What is the cost of relegation from the Premier League?
The cost of relegation from the Premier League has been called “the biggest financial jeopardy in world football” and this weekend Everton, Leicester City and Leeds United will be locked in a battle to avoid it.
Two of those three teams will drop out of the richest domestic competition in the sport and into the Championship, plunging them into a desperate round of cost cutting and player sales – and, in some cases, serious uncertainty over their futures.
So, what are the factors that contribute to the cost of relegation, how can teams soften the impact of tipping over that cliff-edge, and what would it mean in the specific cases of Everton, Leicester and Leeds? Read on.
What is the cost of relegation from the Premier League?
Clubs should expect their revenue to take a hit of £85m-£100m in their first year down in the second tier, says Ben Peppi, head of sports services at JMW Solicitors.
“Broadcast income falls by around £70m-£80m in year one, while there will also be clauses in sponsorship contracts which will reduce the price paid by sponsors given the inevitable drop-off of eyeballs and audience. This is exacerbated by a decrease in marketing activity,” he said.
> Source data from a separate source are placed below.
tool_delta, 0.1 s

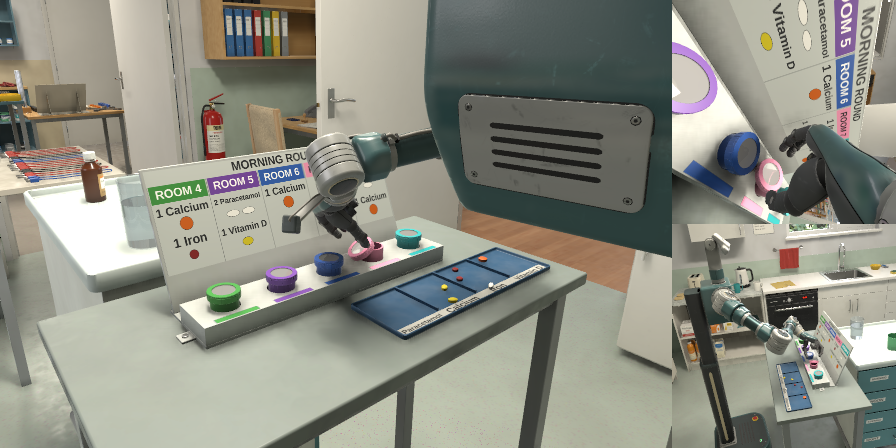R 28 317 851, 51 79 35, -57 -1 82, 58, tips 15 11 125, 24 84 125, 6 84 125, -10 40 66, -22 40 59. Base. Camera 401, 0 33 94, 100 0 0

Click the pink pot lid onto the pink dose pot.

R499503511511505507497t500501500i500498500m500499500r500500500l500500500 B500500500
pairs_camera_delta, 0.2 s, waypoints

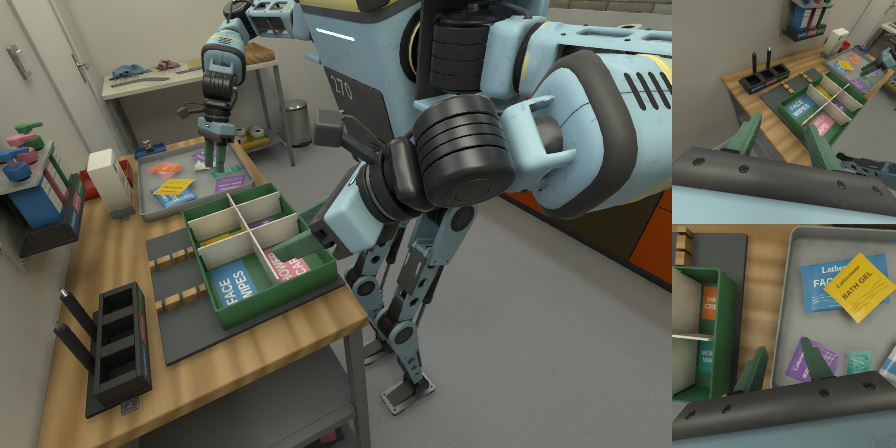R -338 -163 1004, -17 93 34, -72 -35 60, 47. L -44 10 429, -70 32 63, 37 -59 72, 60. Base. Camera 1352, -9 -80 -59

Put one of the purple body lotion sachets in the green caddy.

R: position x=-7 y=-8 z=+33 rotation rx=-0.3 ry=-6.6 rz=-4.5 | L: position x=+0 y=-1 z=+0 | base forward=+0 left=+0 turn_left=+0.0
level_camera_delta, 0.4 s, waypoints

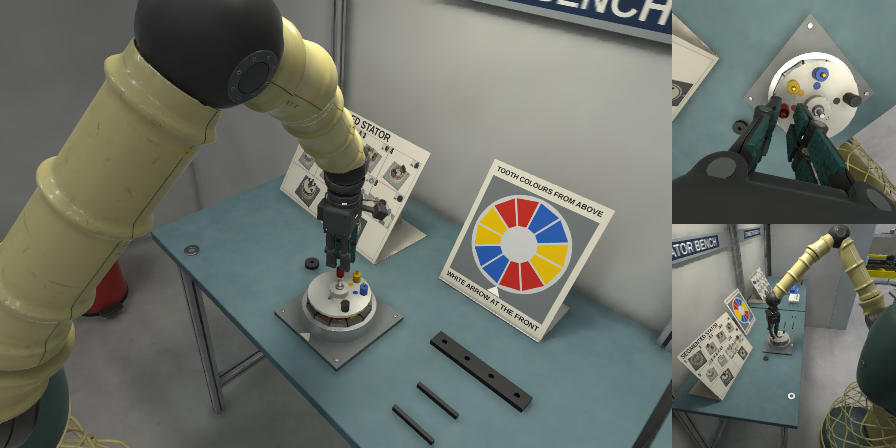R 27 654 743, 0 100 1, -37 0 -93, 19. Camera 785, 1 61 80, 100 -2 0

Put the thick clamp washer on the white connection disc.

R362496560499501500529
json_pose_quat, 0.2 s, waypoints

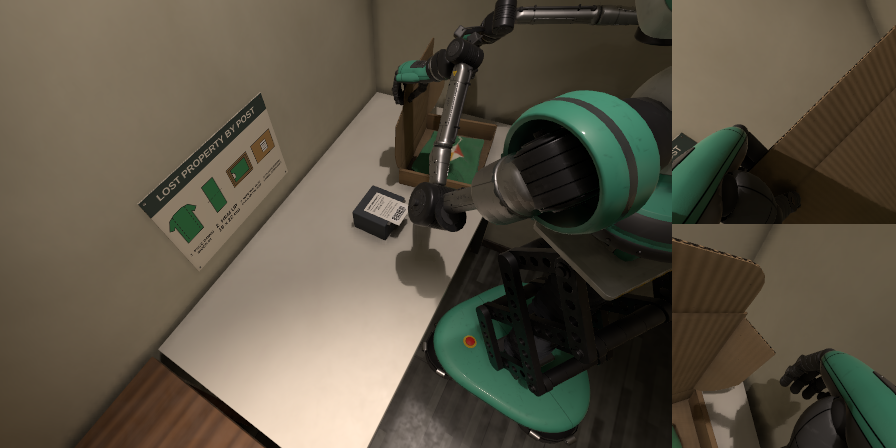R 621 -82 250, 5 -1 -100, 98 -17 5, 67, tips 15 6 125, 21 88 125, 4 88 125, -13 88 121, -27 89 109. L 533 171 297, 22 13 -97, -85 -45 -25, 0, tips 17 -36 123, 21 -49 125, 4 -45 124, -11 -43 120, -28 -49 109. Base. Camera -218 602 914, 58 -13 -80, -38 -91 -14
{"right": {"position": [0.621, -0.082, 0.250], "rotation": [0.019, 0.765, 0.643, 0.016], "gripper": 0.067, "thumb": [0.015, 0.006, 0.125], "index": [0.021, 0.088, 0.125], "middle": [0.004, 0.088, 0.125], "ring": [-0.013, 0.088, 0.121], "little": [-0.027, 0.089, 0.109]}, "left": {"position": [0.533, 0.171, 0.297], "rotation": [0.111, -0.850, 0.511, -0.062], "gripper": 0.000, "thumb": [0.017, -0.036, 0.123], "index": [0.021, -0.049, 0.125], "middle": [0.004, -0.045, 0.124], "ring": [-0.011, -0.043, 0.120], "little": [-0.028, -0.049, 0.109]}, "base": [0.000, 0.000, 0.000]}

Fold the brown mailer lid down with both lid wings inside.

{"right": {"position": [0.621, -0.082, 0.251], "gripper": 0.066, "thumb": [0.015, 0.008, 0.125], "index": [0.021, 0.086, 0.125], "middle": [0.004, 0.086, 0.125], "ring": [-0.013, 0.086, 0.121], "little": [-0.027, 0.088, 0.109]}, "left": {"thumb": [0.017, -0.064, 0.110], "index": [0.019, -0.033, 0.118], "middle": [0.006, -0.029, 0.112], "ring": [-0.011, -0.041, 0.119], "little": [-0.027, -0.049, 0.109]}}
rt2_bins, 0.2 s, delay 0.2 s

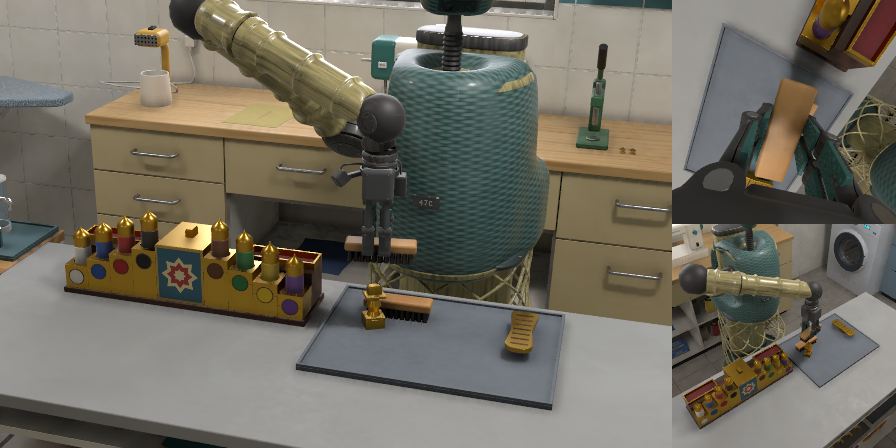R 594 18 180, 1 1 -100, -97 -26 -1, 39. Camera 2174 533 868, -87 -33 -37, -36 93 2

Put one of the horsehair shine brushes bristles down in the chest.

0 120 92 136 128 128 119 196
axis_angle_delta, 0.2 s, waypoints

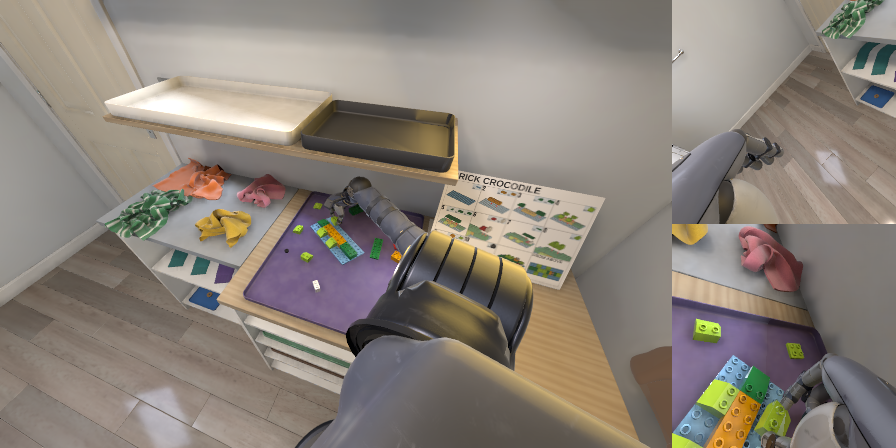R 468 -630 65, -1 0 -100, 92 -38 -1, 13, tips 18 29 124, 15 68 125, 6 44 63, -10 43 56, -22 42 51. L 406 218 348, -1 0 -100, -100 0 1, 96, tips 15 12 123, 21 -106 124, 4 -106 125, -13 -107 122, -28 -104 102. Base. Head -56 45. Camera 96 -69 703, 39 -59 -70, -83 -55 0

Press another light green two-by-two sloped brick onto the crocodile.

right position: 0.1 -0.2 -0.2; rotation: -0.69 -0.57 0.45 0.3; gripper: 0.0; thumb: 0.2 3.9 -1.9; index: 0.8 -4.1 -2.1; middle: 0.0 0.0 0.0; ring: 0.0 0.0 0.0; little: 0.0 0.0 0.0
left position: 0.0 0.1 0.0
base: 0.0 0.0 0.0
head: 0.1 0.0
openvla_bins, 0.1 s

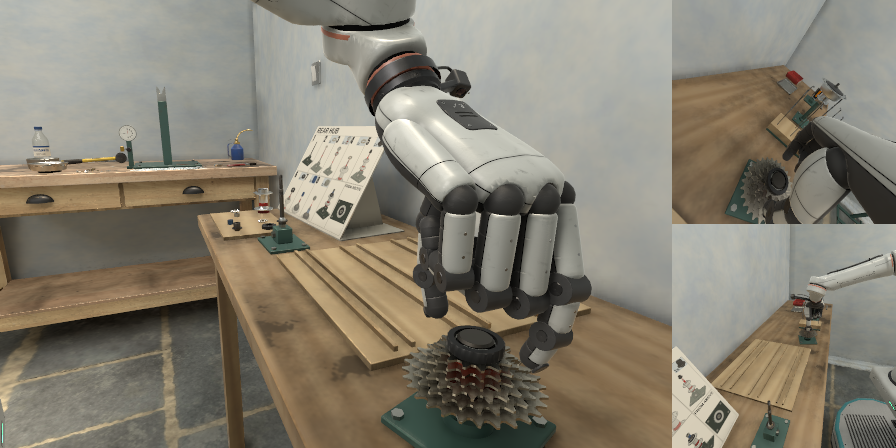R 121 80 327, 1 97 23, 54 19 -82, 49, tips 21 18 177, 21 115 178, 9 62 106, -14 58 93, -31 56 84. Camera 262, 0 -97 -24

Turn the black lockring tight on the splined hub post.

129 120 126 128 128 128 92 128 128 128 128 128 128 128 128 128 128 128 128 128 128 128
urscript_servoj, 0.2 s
“Teams will also need to contend with a drop in ticket prices, hospitality revenue and merchandise. One of the hidden costs of relegation is the number of job losses teams can contend with, as cuts are inevitably made where possible.”
The so-called parachute payments that relegated teams receive are designed to mitigate the cost of relegation, but the contrast is still stark.
And it worsens with each year in the Championship, as parachute payments decrease from around £45m to £25m, £10m and then nothing.
“Relegation from the Premier League is probably the biggest financial jeopardy in world football,” Crystal Palace chairman Steve Parish said in April.
“If you look at [Crystal Palace’s] turnover in the Premier League, it’s in the region of £175m. First season in the Championship it would be about £70m. There’s no amount of salary cuts for players you could bake in to cover that loss.”
What can clubs do to cope with the cost of relegation?
Wage cuts and player sales are an immediate way to stem the bleeding, but the former relies on having mandatory salary reductions stipulated in contracts.
“While some clubs will have had the foresight to add relegation clauses to contracts, some may not have this in place and will need to continue paying Premier League salaries,” said Peppi.
A team’s highest earners – usually also their best players – are the obvious candidates for a fire sale that can recoup some of the revenue lost through relegation.
Last summer, Burnley raised almost £80m from the sale of Nick Pope, Dwight McNeil, Nathan Collins and Maxwell Cornet.
Thanks to parachute payments, Fulham’s revenue decreased by £45m to £71m, when they went down in 2021, while Sheffield United’s fell £42m to £65m.
Clubs cannot insure against the impact of relegation, says Steve Moore of Miller Insurance Services.
“Insurers don’t generally offer terms where the trigger is a negative outcome – for example relegation – but can potentially offer insurance for a positive outcome, such as bonuses for a team staying up,” said Moore.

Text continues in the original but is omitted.